One serving of prime rib should be about 4-6 ounces and enough for one adult. However, if you are cooking a meal that serves six adults, you’ll need 3 pounds of beef or smaller roasts equivalent to size.
Smoked Prime Rib
- boning knife
- butcher’s twine
- hickory wood chunks
- 5 lb prime rib roast boneless
- 1 tbsp kosher salt for the dry brine
- 2 tbsp yellow mustard
- 2 tbsp black peppercorns crushed
- 2 tbsp kosher salt
- 2 tbsp dark brown sugar
- Place your prime rib roast on a chopping board. Trim the fat cap down to a thin layer, followed by any other excess fat and visible silverskin.
- Create the dry brine by sprinkling salt over the entire meat surface, covering in an even layer
- Shape the roast into a circular tube by pulling at each end and squeezing it. Tie with butcher’s twine at each end to maintain its shape.
- Place in refrigerator to dry brine overnight, or for at least 8 hours
- When ready to cook, remove the prime rib from the refrigerator and allow it to come to room temperature as you prepare your smoker
- Fire up your smoker to 225°F (107°C). If you are using a charcoal grill, ensure you set it up for 2-zone cooking.
- In a small bowl, combine all the dry rub ingredients
- Apply a thin layer of yellow mustard across the surface of the prime rib. Apply the dry rub blend to the roast, covering all sides. Leave to stand until your smoker finishes warming up.

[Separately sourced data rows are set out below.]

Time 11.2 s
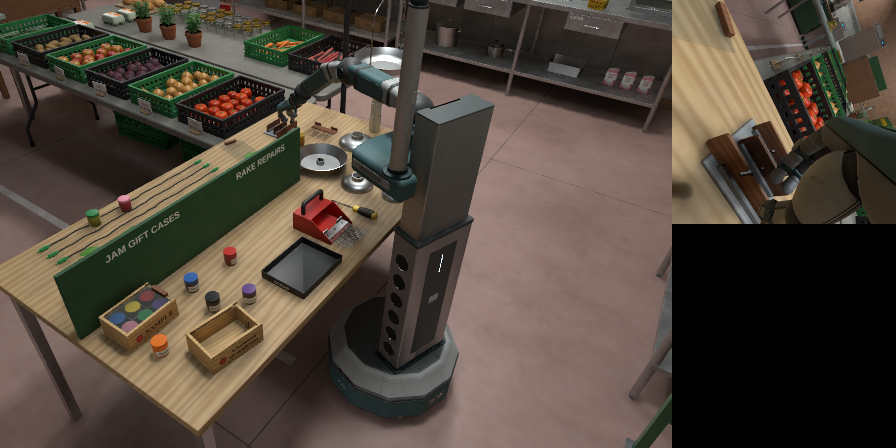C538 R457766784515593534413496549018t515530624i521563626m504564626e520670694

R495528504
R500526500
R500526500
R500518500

- Place the prime rib roast on the smoker grates. If you are smoking on a charcoal grill, ensure that you place the roast away from the heat source on the indirect side of the grates.
- Smoke until internal temperature has reached 130°F (54°C) for medium-rare or 145°F (63°C) for medium, about 4 hours. Use a good meat thermometer to gauge the internal temperature.
- Once the beef has hit the target temperature, pull the prime rib from the smoker and transfer it to a chopping board. Tent with aluminum foil and allow to rest for 10-20 minutes.
- Slice to serve. Catch any drippings in a spoon and pour back over to add more juice.